By the time I had my first real exposure to computational genomics, RNA-Seq was well on its way to supplanting microarrays as the preferred method for measuring mRNA expression at the genome scale. The fundamental idea is pretty simple: short sequence reads obtained from an mRNA sample can be mapped (by sequence similarity) back to a catalog of gene or mRNA sequences, and the number of reads mapping to each molecule then acts as a proxy for that molecule’s expression level in the sample. My first RNA-Seq project involved aligning ~75bp Illumina reads to a comprehensive collection of cotton mRNAs constructed from a sampling of various different cultivars/accessions and tissues. The subsequent differential expression analysis for this particular project was pretty non-standard and involved statistics that are (or at least at the time were) over my head, so my involvement in that facet of the project was primarily technical.
More recently, I’ve been spearheading the analysis of RNA-Seq data from paper wasps. We have 12 samples, 6 from queen wasps and 6 from workers, and the preliminary RNA-Seq analysis to be included in our soon-to-be-submitted genome paper will be a very basic investigation of expression differences between queens and workers. By recommendation of a colleague, I’ve been using RSEM (and Bowtie) for estimating expression levels and EBSeq for identifying differentially expressed genes. I am much more involved in the interpretation of results now than I had been for my undergrad project(s), and accordingly I’ve taken some time to really dig down, understand what these programs are doing under the hood, and check my assumptions.

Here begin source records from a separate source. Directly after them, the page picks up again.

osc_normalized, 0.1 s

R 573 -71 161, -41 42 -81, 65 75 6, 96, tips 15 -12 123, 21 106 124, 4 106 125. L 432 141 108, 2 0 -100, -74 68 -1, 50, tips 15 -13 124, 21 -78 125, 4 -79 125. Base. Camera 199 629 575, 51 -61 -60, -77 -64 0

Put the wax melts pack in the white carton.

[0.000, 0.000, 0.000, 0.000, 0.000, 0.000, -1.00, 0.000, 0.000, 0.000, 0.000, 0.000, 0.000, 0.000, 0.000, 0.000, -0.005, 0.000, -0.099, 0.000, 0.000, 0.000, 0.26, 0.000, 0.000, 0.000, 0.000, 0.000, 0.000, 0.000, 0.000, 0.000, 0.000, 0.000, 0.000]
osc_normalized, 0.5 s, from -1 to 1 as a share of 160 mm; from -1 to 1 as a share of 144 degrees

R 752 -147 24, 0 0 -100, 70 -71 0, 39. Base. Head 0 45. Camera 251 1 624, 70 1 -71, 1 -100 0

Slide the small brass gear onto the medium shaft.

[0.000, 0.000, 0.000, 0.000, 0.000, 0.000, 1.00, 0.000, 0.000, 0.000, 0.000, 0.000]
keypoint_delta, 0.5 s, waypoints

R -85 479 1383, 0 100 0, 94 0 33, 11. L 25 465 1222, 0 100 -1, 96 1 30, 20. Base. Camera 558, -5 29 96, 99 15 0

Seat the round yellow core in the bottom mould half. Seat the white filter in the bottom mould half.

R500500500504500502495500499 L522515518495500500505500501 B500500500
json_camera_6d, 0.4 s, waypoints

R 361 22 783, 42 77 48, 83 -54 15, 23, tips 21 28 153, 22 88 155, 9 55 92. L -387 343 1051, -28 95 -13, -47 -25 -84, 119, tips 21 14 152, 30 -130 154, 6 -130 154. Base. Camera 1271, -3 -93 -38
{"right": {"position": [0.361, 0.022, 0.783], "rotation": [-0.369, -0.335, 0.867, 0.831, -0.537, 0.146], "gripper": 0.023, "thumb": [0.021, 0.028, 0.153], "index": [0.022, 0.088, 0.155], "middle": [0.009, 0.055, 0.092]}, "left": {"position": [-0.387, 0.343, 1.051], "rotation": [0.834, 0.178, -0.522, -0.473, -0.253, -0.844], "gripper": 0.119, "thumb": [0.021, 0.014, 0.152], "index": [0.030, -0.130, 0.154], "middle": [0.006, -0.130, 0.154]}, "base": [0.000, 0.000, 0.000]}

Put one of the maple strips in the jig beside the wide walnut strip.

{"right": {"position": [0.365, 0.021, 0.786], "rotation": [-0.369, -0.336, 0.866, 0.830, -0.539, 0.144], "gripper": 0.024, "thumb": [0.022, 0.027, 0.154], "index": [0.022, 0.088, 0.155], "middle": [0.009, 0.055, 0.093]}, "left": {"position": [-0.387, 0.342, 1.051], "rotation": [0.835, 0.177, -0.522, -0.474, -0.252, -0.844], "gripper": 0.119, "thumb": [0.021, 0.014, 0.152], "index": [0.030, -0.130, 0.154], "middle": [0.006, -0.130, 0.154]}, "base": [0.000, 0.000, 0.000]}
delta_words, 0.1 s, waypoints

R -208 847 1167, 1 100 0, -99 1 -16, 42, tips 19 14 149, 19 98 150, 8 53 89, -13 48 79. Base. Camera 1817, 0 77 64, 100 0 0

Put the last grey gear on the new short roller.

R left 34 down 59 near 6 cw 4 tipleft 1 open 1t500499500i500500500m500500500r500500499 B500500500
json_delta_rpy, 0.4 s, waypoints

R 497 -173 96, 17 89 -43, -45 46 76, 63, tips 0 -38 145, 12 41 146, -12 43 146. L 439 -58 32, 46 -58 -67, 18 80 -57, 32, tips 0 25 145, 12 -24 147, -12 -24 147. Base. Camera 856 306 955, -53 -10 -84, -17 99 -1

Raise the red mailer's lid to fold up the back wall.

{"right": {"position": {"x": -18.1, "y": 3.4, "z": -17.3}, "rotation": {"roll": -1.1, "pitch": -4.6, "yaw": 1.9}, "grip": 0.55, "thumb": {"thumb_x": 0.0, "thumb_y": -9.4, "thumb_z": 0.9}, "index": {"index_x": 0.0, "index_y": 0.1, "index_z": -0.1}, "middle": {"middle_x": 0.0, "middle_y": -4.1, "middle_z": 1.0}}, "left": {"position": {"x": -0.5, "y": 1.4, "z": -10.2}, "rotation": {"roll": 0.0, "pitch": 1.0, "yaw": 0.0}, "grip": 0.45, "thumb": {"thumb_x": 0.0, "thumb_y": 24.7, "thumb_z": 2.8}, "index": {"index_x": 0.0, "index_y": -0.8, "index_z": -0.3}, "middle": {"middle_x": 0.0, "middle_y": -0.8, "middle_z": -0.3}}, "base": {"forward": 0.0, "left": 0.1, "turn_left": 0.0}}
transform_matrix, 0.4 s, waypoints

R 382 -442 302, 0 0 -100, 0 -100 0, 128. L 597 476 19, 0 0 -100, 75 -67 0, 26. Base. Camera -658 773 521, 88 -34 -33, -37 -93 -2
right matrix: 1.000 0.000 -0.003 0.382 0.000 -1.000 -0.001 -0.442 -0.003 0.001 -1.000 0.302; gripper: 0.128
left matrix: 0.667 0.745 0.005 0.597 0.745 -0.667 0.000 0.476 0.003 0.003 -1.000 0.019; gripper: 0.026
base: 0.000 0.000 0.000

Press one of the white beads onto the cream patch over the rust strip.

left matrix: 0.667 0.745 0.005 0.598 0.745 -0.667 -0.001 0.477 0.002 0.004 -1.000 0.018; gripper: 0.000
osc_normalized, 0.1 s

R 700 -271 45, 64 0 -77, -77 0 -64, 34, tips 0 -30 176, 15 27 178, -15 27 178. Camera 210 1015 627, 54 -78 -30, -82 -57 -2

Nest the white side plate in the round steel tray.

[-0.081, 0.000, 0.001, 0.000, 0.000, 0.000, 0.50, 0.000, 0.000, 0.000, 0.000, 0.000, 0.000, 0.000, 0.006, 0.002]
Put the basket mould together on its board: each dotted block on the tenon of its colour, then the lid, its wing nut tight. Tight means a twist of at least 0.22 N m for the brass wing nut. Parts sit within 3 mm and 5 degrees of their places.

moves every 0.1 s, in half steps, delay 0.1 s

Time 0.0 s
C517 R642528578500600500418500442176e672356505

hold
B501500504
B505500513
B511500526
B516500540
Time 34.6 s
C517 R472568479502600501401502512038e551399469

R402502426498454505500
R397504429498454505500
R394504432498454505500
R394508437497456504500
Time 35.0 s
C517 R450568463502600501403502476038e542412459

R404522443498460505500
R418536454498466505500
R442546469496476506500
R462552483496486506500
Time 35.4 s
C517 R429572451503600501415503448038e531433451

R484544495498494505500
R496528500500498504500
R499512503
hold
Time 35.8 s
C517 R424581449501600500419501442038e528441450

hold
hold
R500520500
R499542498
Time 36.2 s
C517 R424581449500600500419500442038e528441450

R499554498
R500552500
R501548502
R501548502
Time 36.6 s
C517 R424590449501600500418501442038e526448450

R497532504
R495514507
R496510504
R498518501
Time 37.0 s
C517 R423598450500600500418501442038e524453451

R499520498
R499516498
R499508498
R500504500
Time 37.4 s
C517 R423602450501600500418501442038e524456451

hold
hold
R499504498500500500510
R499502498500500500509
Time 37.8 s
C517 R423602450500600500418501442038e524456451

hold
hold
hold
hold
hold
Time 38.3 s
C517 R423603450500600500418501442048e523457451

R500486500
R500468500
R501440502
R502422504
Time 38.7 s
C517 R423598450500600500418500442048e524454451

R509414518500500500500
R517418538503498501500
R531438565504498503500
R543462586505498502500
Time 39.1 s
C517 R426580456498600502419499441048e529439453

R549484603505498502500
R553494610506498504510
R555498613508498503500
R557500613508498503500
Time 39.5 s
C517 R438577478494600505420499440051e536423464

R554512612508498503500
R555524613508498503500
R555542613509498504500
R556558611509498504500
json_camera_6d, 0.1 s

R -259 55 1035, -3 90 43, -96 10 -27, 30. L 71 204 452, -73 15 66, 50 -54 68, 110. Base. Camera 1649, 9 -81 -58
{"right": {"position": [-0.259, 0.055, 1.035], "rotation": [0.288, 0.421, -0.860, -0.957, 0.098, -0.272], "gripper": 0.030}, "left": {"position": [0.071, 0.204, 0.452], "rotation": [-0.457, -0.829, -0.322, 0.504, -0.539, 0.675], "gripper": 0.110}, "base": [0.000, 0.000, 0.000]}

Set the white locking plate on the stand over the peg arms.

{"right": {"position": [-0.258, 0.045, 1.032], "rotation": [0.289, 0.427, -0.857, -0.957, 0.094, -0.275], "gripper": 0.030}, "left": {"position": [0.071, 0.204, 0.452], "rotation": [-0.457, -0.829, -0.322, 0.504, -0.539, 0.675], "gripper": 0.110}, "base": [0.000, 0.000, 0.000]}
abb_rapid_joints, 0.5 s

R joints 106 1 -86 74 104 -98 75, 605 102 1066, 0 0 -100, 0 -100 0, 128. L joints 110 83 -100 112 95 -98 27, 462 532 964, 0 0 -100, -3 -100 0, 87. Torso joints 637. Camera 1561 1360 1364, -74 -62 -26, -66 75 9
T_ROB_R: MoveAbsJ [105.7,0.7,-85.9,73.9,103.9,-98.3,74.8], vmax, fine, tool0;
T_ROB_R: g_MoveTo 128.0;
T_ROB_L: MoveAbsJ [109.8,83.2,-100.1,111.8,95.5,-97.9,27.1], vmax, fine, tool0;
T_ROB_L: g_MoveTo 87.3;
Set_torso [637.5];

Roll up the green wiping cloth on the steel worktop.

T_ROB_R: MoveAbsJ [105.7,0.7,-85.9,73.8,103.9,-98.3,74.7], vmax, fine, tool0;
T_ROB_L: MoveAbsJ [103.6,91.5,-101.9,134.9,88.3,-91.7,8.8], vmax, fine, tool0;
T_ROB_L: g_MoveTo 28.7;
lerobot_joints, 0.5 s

The first point to address is why it is even necessary to run a program like RSEM to “estimate” expression values. If we’re using the number of reads mapped to a transcript as a proxy for the transcript’s expression level, why not just feed these values directly into EBSeq (or one of a dozen alternative programs)? The problem with using raw read counts is that the origin of some reads cannot always be uniquely determined. If two or more distinct transcripts in a particular sample share some common sequence (for example, if they are alternatively spliced mRNAs or mRNAs derived from paralogous genes), then sequence alignment may not be sufficient to discriminate the true origin of reads mapping to these transcripts. One approach to addressing this issue involves discarding these multiple-mapped reads (multireads for short) entirely. Another involves partitioning and distributing portions of a multiread’s expression value between all of the transcripts to which it maps. So-called “rescue” methods implement this second approach in a naive fashion. RSEM improves upon this approach, utilizing an Expectation-Maximization (EM) algorithm to estimate maximum likelihood expression levels. These “expected counts” can then be provided as a matrix (rows = mRNAs, columns = samples) to programs such as EBSeq, DESeq, or edgeR to identify differentially expressed genes.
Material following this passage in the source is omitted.